Toğrul konuşmasını şöyle sürdürdü: “Bunlar ‘terörist Meclis’e kadar sızmışlar’ diyor. Bunu neye dayanarak söylüyor. Fethullah Gülen çetesinin hazırladığı fezlekelere dayanarak diyor. Biz de buradan ona diyoruz ki sen terörist görmek istiyorsan dön aynaya bak. Kılavuzu Fethullah Gülen çetesi. Gülen’le mücadele ettiğini söylüyor. Sen onları kılavuz seçerek HDP üzerine, Kürtler üzerine savaş kan hukuksuzluk boca etmişsin. Birde kalkıp onlarla mücadele ediyorum, buna inanın diyorsun. Bu iradeyi sonuna kadar savunacağız, içerideki arkadaşlarımız Selahattin Demirtaş, Figen Yüksekdağ, İdris Baluken, Gülten Kışanak, Çağlar Demirel, Sabahat Tuncel ve ismini sayamadığım birçok arkadaşımız bizim gururumuzdur.  Onlar halkın iradesi, halk bu iradeye her gün sahip çıkıyor.”
 

"Türkiye halklarının özgürlük direnişidir"

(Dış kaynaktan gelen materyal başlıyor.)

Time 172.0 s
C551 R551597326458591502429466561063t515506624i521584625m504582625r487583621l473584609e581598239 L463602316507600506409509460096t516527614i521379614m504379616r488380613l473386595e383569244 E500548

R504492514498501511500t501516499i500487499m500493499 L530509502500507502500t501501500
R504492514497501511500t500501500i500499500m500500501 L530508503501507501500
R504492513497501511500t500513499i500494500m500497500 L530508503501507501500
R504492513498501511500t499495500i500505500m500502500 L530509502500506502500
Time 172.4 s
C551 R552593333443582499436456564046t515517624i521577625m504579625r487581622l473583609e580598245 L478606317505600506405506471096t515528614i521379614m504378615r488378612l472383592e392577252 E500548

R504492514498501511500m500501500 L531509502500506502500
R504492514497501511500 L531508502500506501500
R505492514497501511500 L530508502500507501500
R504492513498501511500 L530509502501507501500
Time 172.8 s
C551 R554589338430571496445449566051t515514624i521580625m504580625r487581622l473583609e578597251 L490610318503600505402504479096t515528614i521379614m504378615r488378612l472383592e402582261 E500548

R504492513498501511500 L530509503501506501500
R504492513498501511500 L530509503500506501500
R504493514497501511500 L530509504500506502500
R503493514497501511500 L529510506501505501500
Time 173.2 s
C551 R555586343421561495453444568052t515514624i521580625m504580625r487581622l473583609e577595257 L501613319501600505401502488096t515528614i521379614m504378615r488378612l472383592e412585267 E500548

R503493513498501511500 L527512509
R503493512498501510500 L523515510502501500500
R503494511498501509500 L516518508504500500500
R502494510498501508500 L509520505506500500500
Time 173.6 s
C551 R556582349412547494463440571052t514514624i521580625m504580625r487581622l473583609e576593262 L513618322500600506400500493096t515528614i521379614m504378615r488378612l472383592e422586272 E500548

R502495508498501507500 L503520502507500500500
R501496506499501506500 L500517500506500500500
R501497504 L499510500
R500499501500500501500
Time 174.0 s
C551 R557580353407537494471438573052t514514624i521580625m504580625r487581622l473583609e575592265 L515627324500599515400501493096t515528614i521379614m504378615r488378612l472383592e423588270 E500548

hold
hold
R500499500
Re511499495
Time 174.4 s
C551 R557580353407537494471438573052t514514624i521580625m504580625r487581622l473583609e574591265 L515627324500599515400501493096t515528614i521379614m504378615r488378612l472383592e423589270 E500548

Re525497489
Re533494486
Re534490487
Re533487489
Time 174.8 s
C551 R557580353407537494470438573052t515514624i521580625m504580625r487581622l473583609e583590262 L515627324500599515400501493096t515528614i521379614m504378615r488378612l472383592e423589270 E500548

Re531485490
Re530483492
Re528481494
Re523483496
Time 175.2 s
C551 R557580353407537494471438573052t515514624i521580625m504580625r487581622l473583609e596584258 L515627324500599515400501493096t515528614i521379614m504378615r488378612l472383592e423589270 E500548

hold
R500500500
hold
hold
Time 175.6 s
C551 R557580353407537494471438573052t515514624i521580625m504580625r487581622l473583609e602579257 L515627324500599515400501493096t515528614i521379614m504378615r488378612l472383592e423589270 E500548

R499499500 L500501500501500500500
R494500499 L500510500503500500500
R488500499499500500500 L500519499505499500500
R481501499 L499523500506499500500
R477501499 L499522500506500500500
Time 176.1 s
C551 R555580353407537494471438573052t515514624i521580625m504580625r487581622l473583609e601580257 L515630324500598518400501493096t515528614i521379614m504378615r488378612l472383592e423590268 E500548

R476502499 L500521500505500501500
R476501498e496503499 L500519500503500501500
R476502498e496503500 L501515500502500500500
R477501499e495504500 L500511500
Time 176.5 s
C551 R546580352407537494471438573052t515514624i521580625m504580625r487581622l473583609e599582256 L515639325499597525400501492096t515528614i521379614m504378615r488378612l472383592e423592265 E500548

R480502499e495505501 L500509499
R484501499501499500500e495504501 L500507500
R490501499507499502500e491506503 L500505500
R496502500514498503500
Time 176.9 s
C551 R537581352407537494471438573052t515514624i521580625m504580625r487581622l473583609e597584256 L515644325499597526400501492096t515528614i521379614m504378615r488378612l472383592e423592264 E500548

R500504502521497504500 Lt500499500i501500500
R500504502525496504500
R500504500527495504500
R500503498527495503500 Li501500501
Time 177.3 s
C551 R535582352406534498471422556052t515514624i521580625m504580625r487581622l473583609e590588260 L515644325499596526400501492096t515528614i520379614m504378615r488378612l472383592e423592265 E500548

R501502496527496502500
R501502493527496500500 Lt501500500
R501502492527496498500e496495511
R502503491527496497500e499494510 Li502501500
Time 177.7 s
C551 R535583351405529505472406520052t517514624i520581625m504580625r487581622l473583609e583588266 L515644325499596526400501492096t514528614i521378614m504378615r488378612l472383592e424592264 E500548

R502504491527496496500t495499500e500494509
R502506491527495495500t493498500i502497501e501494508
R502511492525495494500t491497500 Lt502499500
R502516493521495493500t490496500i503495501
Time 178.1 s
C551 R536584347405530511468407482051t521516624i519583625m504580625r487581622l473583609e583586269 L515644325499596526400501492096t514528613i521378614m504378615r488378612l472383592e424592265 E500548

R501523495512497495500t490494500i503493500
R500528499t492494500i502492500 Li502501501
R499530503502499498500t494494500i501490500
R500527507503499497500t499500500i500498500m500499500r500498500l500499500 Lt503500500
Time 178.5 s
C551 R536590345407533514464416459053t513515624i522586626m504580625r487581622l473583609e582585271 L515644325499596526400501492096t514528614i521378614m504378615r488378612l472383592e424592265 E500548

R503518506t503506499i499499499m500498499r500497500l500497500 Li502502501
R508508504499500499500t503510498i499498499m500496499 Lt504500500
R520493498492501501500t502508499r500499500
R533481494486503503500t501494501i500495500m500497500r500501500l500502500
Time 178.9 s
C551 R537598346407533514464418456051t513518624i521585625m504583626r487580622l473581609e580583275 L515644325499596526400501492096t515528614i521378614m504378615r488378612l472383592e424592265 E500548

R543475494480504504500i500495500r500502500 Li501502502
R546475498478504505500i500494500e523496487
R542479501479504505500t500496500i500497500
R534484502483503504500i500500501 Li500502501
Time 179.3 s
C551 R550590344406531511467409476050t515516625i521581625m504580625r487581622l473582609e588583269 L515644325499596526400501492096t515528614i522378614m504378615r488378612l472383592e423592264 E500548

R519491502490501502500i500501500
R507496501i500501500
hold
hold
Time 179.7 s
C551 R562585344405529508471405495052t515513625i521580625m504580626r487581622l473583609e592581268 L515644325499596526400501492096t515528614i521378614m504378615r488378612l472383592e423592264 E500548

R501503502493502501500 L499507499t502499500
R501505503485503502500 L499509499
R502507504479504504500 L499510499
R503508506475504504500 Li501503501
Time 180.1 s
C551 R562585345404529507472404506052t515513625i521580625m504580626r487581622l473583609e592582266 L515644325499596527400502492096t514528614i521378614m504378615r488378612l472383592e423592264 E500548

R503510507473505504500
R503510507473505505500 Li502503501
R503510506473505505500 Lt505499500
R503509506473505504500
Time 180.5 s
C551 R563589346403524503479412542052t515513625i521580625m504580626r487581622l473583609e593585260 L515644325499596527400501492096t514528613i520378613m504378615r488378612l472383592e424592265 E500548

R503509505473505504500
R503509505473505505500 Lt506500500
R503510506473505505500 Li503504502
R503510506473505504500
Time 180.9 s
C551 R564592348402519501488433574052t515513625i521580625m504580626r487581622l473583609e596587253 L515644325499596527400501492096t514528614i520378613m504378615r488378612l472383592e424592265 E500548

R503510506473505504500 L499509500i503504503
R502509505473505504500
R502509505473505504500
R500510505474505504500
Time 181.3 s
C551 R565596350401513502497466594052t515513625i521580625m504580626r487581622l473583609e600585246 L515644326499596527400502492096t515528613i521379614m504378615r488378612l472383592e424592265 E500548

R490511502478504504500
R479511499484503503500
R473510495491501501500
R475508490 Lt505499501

Toğrul’dan sonra Eğitim Sen Diyarbakır 1 ve 2 Nolu şubeler adına Abbas Şahin konuştu.
 
Diyarbakır’da kayyuma karşı başlatılan direnişin Türkiye halklarının özgürlük direnişi olduğunu ifade eden Şahin, AKP’nin iktidara geldiği günden beri halkın ve devletin tüm kaynaklarını kullanarak kendisini geliştirmek noktasında bir politika sergilediğini belirtti. AKP’nin devletin tüm kaynaklarını kullanmasına rağmen 31 Mart seçimlerinde halkın iradesinin haramiler saltanatına karşı verdiği mücadele karşısında gerilediklerini belirten Şahin, “AKP’de bir çöküş süreci başladı. Bu çöküşü halkın gündeminden çıkarmak için bir kaos ortamı yaratılmaya çalışıldı. Amed, Van ve Mardin halkının iradesini gasp ederek kendisini meşrulaştırmaya çalıştı. Şu anda görüyoruz ki bu meşrulaştırma çabaları boşuna. Çünkü halk iradesi burada, direniş burada, sonucu da burada alacağız. Bizler özgürlüklerimizi her zaman sokakta kazandık, sokakta kazanmaya devam edeceğiz. Tarih bize şunu gösterdi. Haramiler her zaman tarihin çöp sepetine girmiştir. Amed haklıda kendi iradesini bu haramilere peşkeş çekmeyeceğini iyi biliyoruz” dedi.
 

"Yıkılışınızın günü geldi"

Hukukun rafa kaldırıldığı bir dönemden geçtiklerini dile getiren Şahin, “Şunu iyi biliyoruz, tünelin ucunda ışık görünüyor. Siz ne kadar da halkın gündeminden düşürmeye çalışsanız da, yıkılışınızın günü gelmiştir artık. Öyle bir yıkılacaksınız ki, bu halk size öyle bir tokat atacak ki, tarihin çöp sepetine gideceksiniz. Bu direniş burasıyla sınırlı kalmayacak tüm Türkiye halklarının özgürlük direnişi olacak” diyerek konuşmasını sonlandırdı.
 
Nöbette son olarak konuşan HDP Antep İl Eş başkanı Müslüm Kılıç ise belediye eş başkanları hakkında kovuşturma ve soruşturma olmamasına rağmen hukuksuz bir şekilde görevlerinden alındıklarını, halkın bu hukuksuzluğu asla kabul etmeyeceğini dile getirdi.
 
Nöbet açıklamalardan sonra on dakika oturma eylemi ile devam etti.